Enhancing WiFi CSI Activity Recognition Using a Diffusion Approach with the TCN-T Model
摘要
CSI-based activity recognition has emerged as a promising field in IoT, enabling precise localization, behavior analysis, and health monitoring. However, collecting comprehensive datasets that cover a wide range of environmental conditions and specific actions-such asfalls—presents notable challenges. This is particularly true when dealing with rare or complex events, where diverse and extensive datasets are essential. Traditional generative models, such as GANs and VAEs, often struggle to generate high-quality, diverse, and realistic data. To overcome these challenges, this study introduces the use of diffusion generative models as a novel approach for synthesizing raw CSI data. This method generates synthetic samples with corresponding labels, aiding the training of robust classifiers. Diffusion models, offer a more effective solu tion by progressively denoising random noise into realistic samples. Our experimental results confirm that this approach significantly improves classifier accuracy, even with limited real-world data, thereby reducing the time and resources typically required for traditional data collection. Specifically, our findings support the hypothesis that diffusion-generated data can greatly enhance model performance in scenarios with scarce real world data.

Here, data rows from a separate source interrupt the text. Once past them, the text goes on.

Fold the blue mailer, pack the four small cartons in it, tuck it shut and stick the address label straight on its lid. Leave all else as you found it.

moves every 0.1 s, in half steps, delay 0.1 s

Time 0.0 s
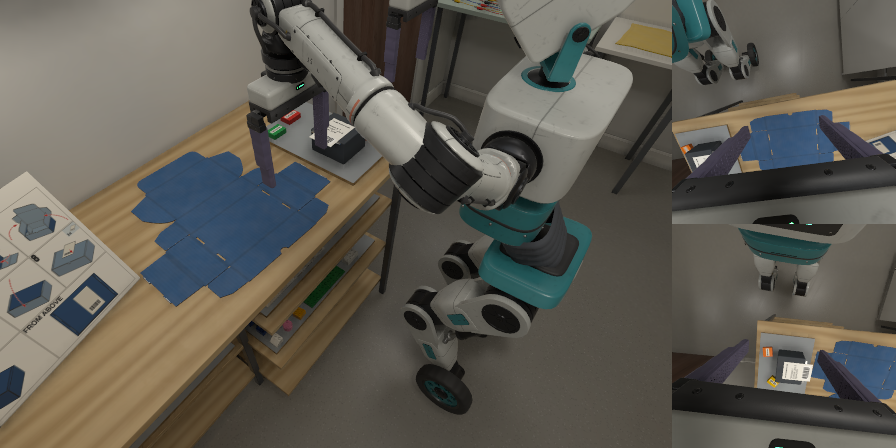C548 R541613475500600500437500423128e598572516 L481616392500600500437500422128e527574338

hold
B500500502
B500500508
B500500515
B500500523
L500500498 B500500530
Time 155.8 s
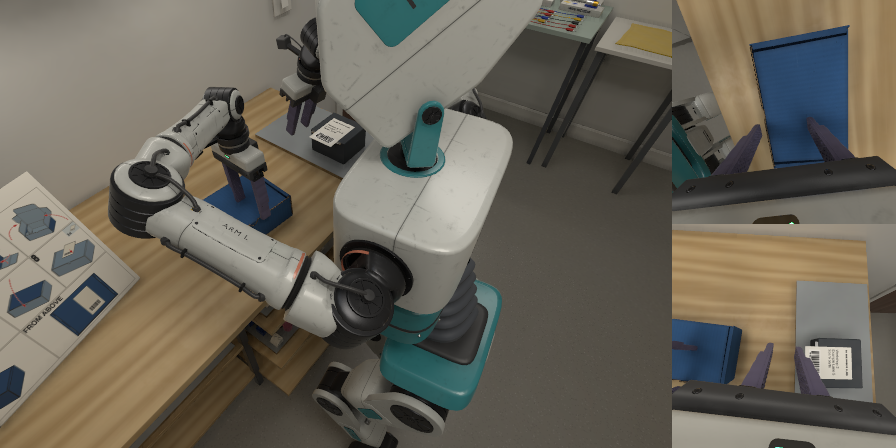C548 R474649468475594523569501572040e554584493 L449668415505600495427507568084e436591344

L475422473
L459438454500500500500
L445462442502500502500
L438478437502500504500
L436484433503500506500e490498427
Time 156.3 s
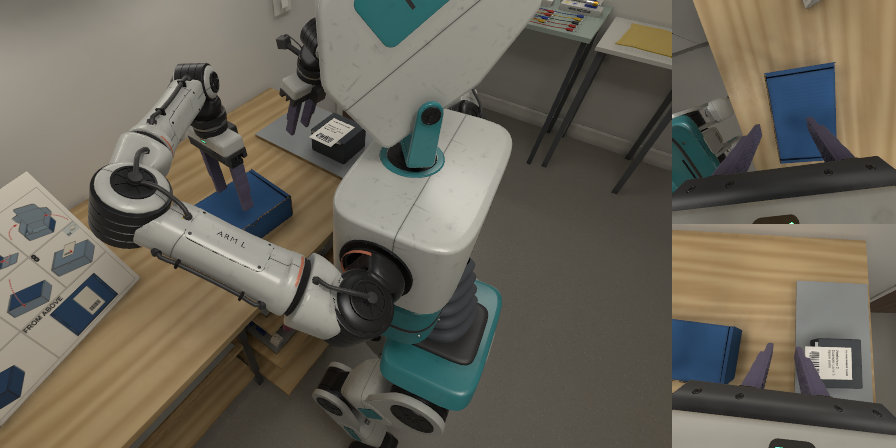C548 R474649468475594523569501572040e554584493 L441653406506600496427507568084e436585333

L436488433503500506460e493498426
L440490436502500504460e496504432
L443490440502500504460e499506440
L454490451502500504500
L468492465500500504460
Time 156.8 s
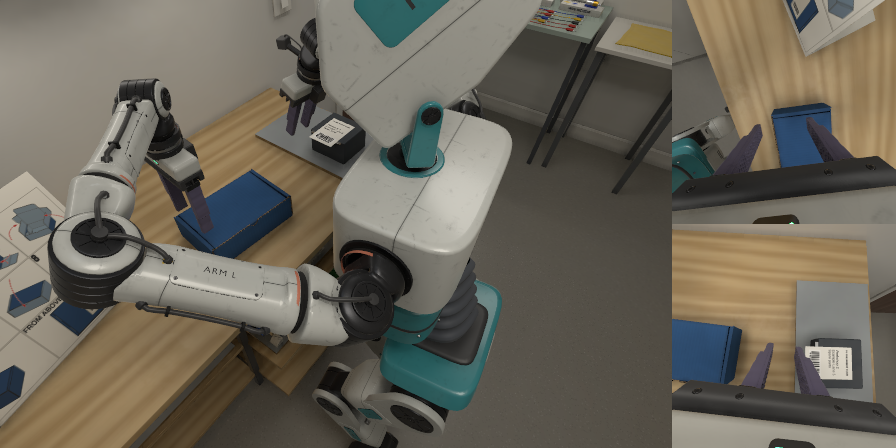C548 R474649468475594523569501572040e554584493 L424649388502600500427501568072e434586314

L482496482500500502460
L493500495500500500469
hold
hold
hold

The proposed TCN-T model, an enhanced version of the Temporal Convolutional Network (TCN), demonstrated a marked improvement in accuracy—from 91.97% to 94.74%. Similarly, other baseline models also showed notable improvements: CNN1D increased from 83.74% to 89.7%, CNN2D from 81.96% to 88.71%, and CNNLSTM from 82.39% to 90.18%. Furthermore, when working with sufficient original data, the TCN-T model achieved an accuracy increase from 94.74% to 96.59%.